Saint Phalle’nin yolu 1979 yılında şans eseri İtalya’nın Capalbio köyüne düşmüş. Zeytin ağaçlarının arasındaki bu muhteşem araziye bayılmış. Arazinin sahibi olan Caracciolo ailesiyle tanışıp fikrini onlara anlatmış: Bir halka açık heykel parkı inşa etme planı. Projeye olan çekiciliği ve coşkusu zengin İtalyan ailesini de heyecanlandırmış ve hayalinin gerçekleşmesi için yeşil ışık yakmışlar. Saint Phalle’nin ikinci kocası, İsviçreli sanatçı Jean Tinguely, yeşilliklerden bir serap gibi yükselen ilk figürleri inşa etmesine yardım etmiş. Bu ilk heykellerden biri, Saint Phalle’nin 1998’de bahçe açılana kadar içinde yaşadığı, bir çift çıkıntılı göğüslü muazzam bir Nana olan İmparatoriçe imiş. Bahçenin yapımı sırasında romatoid artrit hastalığına yakalanmış; ellerini kullanamaz ve yürüyemez hale gelmiş ama çalışmaya devam etmiş. Sonunda bu muazzam Tarot Bahçesi’ni bitirmiş. Ortaçağı çağrıştıran dokusu ve taş evleriyle ayakta duran Capalbio’nun hemen yanında yükselen bu modern sanatın başyapıtlarından biri tam anlamıyla gizli bir hazine. Tezatlıkların güzelliği.

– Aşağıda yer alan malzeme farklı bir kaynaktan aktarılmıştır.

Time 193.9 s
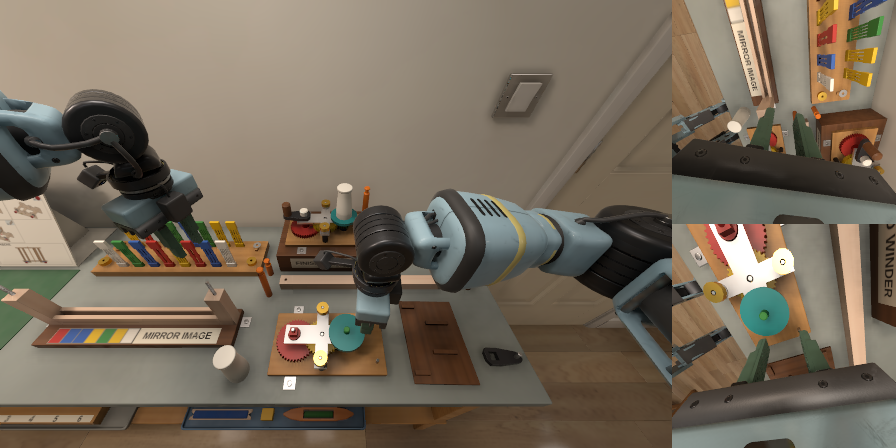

Tarot Bahçesine girmek, yaşayan bir sanat eseri deneyimlemek gibi diyor gezenler. Şimdi biraz hayal edelim: Tarot falındaki kartların adını verdiği ve onlara yeni anlamlar yüklediği heykellerle dolu bir bahçe. Çocuklar aynalı Baş Rahibe ve Hayat Ağacı heykellerine tırmanıp oynuyorlar ve kilometrelerce uzunluğundaki çevredeki tepelerin manzarasını izliyorlar. Aynalar ve seramik karolar bir renk ve ışık bolluğu yaratıp, kadın cinselliğini on beş metre yüksekliğe ulaşabilen fantastik figürlerle kutluyor. Bedenler kalpler ve çiçeklerle süslenirken, görünmeyen köşelerden şiir, adak ve diğer metinler okunuyor. Sadece bahçe duvarlarının içinde bile imkansızın birdenbire mümkün hale geldiği absürd, neşeli bir yer.
Çocukça bir bahçe gibi dursa da sonsuz hayal dünyasına sahip bir kadının farklı anlamlar yüklediği bu fantastik bahçeyi umarım sen de ben de bir gün görürüz!